I feel sure that he drove others to drink. I wonder if he ever married?

Well, to expand on the nautical theme, here is another maritime epic from McGonagall:

BILL BOWLS THE SAILOR
by William McGonagall

'TWAS about the beginning of the present century,
Bill Bowls was pressed, and sent to sea;
And conveyed on board the Waterwitch without delay,
Scarce getting time to bid farewell to the villagers of Fairway ·

And once on board the "Waterwitch," he resolved to do his duty,
And God willing, he'd marry Nelly Blyth, the village beauty;
And he'd fight for Old England, like a jolly British tar,
But he'd think of Nelly Blyth during the war.

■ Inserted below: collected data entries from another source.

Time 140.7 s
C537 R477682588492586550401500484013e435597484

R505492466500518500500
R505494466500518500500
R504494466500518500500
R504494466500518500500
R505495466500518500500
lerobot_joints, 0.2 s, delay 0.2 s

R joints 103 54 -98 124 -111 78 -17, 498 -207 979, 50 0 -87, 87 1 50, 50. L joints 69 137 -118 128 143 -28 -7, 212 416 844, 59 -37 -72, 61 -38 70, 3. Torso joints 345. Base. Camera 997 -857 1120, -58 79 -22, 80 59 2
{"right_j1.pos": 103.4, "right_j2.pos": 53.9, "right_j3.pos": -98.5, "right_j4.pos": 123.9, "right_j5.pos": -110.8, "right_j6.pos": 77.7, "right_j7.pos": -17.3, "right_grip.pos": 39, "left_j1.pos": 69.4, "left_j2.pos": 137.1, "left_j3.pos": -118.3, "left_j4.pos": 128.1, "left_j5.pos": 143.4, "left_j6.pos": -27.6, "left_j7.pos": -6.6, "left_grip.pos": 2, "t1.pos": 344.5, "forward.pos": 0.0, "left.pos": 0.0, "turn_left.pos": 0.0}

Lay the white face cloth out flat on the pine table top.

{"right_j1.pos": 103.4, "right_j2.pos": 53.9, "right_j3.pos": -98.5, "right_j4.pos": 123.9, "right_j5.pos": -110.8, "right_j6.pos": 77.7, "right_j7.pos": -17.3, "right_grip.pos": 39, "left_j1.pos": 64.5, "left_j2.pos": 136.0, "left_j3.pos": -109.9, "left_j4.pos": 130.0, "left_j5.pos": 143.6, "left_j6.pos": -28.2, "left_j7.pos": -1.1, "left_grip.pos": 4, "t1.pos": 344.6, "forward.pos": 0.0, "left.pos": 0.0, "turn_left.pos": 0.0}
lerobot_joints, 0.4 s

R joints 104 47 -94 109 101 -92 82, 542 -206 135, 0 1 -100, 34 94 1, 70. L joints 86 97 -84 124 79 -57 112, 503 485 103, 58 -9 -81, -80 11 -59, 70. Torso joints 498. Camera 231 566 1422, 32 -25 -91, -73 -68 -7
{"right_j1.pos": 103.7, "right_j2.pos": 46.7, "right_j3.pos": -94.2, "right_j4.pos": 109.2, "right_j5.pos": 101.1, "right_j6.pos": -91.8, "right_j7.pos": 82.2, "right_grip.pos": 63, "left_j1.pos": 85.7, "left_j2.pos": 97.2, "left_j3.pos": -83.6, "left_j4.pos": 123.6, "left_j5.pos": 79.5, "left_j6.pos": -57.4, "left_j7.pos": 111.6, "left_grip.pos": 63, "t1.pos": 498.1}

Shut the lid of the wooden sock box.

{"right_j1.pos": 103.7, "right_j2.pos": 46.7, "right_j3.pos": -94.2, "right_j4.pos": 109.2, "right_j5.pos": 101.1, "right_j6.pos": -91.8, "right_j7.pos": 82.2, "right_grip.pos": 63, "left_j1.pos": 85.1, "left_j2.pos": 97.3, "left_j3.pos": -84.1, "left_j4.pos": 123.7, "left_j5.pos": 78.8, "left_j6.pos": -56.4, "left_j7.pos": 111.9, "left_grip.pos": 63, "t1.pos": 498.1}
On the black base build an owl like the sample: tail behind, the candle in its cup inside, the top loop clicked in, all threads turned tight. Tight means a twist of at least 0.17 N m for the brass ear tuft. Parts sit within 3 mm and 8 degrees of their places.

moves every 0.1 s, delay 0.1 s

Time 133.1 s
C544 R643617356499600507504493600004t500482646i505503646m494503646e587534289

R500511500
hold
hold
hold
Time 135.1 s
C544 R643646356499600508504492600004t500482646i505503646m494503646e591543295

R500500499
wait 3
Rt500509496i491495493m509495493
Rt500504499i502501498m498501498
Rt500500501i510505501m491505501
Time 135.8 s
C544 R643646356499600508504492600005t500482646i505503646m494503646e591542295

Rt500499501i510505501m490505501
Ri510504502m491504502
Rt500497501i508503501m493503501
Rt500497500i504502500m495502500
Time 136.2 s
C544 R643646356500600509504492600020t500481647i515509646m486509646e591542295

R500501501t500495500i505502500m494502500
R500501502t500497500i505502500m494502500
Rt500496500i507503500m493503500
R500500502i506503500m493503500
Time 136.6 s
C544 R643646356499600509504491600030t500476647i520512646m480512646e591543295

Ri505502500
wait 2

The poor fellow little imagined what he had to go through,
But in ail his trials at sea, he never did rue;
No; the brave tar became reconciled to his fate,
And he felt proud of his commander, Captain Ward the great.

And on board the "Waterwitch" was Tom Riggles, his old comrade,
And with such a one as Tom Riggles he seldom felt afraid,
Because the stories they told on board made the time fly away,
And made the hearts of their messmates feel light and gay.

'Twas on a sunny morning, and clear to the view,
Captain Ward the close attention of his men he drew:
Look ! he cried, there's two Frenchmen of war on our right,
Therefore, prepare my men immediately to commence the fight.

Then the "Waterwitch" was steered to the ship most near,
While every man resolved to sell his life most dear;
But the French commander, disinclined to commence the fight,
Ordered his men to put on a press of canvas and take to flight.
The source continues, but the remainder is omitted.